A mí me gusta mirar mujeres. Encuentro un goce en ello, me da felicidad. A Sándor Márai también le gustaba mirar mujeres. En especial a la suya. En su diario dice que a pesar de que su mujer cada día oye menos, y entra con tristeza en la senilidad, y ya no ve la comida, y cada vez aprecia menos los alimentos, y a veces pierde la orientación, ella sigue siendo tan guapa a sus ochenta y siete años como lo fue de joven, de otro modo, pero sigue siendo guapa. Márai también dice que no sabe cuánto aguantará su cuerpo, pero quiere estar junto a ella hasta el último momento, ayudarla y cuidarla. Pero, sobre todo, mirarla.
A mí también me gusta mirar mujeres. En cualquier ocasión, pero sobre todo cuando se prueban zapatos. Porque para ellas los zapatos no son accesorios, sino un atributo de su femineidad, de su anatomía. Y cuando ellas se los ponen es como si se desvistieran, son un elemento más de su desnudez. Hagan la prueba.
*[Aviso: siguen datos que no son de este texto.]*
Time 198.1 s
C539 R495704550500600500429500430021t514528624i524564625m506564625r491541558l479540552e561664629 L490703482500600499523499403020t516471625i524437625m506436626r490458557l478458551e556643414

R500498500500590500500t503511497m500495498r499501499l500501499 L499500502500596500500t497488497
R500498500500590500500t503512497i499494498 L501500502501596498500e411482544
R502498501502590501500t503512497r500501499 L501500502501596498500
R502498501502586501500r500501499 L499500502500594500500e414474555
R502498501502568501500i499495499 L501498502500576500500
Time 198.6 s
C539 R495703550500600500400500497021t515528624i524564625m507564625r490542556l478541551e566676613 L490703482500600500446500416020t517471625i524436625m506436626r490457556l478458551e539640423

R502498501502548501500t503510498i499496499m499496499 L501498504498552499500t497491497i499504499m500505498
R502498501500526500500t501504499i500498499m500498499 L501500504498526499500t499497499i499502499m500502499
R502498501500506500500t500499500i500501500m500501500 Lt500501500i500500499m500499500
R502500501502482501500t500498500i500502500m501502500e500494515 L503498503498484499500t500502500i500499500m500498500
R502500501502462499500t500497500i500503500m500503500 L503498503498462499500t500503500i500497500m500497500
Que sus chicas se desnuden y se coloquen en la cama con un bolso o un sombrero y verán que son mujeres desnudas con bolsos y sombreros. Ahora que se acuesten con unos zapatos de aguja y sólo verán a una mujer desnuda. Y qué me dicen de mirar mujeres cuando ellas se miran a sí mismas mientras se prueban los zapatos. Eso ya es algo litúrgico, amigos. Tienen que darse cuenta de que ellas, cuando analizan su figura frente a un espejo, no empiezan nunca en los pies, sino que hacen un recorrido visual que empieza en la cabeza y acaba en los zapatos. Porque primero comprueban el efecto que causa la elevación de los tacones en su anatomía, y después miran los tacones. Resulta maravilloso su interés por ver cómo han cambiado los puntos de gravedad de su figura, cómo se han espigado. No me digan que no es sublime.
No, nunca me cansaré de mirar mujeres, se lo aseguro, de admirar su sentido de la observación, su intuición. De ver cómo se ponen y quitan sus zapatos de tacón con esa forma de comunicarse que nunca entenderemos, como si nos recitasen poemas en un cadencioso y dulce idioma extranjero. Y cuando las pilas se nos agoten y nuestras linternas parpadeen, y sintamos la muerte como algo ya no meramente intelectual y nos rodeen los medicamentos y los desmayos y los mareos, yo mismo ayudaré a mi chica y la cuidaré hasta el último momento, pero sobre todo le probaré los zapatos cuando ella no pueda y miraré su desnudez de ochenta y tantos como si fueran veinte, porque seguirá siendo guapa, de otro modo, pero lo seguirá siendo. Quién podría dejar de hacerlo.